At train station. Now where the hell is the police station. All I know is what the cop wrote down for me. Station 34. Not the one in the train station and no one spoke English so that didn’t help. Wandered outside, got directions to a station which turned out to be a Parking Office. They directed me to another direction where I got lost and asked a street attendant who pointed me down another street. I was now 20 minutes from my departure time.

Then, like an angel in the mist, I found Police Station 34. Wrote my name and birthday on a piece of paper and they made me sit for the longest minute and a half of my life.

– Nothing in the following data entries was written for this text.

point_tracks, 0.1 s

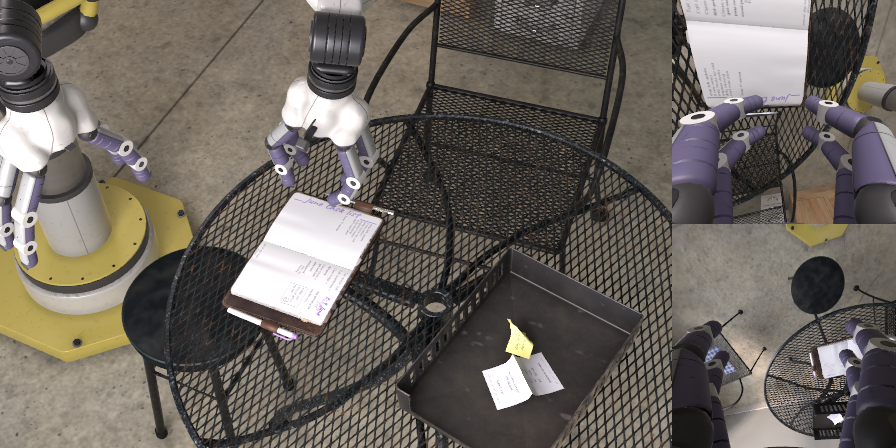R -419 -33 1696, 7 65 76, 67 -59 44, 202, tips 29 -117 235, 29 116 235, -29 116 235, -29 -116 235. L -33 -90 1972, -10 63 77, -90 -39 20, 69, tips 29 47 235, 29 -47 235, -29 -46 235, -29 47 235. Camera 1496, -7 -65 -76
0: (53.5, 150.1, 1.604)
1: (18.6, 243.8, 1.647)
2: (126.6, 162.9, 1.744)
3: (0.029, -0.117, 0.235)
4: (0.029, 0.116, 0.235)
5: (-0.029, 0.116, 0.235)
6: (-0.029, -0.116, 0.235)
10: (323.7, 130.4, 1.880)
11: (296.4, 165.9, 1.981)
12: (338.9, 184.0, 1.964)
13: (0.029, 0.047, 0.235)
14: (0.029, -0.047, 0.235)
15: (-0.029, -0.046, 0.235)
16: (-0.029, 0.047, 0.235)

And suddenly, there it was. My wallet. Intact. Nothing stolen. All money, all cards still there. It had been found a minute after I had got up from writing the postcards and promptly given to a police officer at the alternate entrance to the USA Embassy who must’ve seen the metro pass I had that showed the Main Train Station as a stop or something, and drove it to that station.

Safely aboard train to Prague. All credit cards, money, passport, ID, and the like on my person.

I must really be one lucky son of a bitch born with a horseshoe shoved up somewhere as NO ONE is this lucky. No one.


  1. Thank goodness you found your wallet. I would have been freaking out as well if I lost my credit cards and id.

  2. Yeah, this was on a different scale than the camera thing too. In retrospect, it was like one of those realtime movies where you only have so long to defuse the bomb. I only had a couple hours before my train left the country.

  3. I agree - no one is that lucky. I think someone's looking out for you ;)

  4. One of my favorite things about long-term travel is the incredible problem-solving skills that you learn just by existing. Glad it all worked out for you, Corey.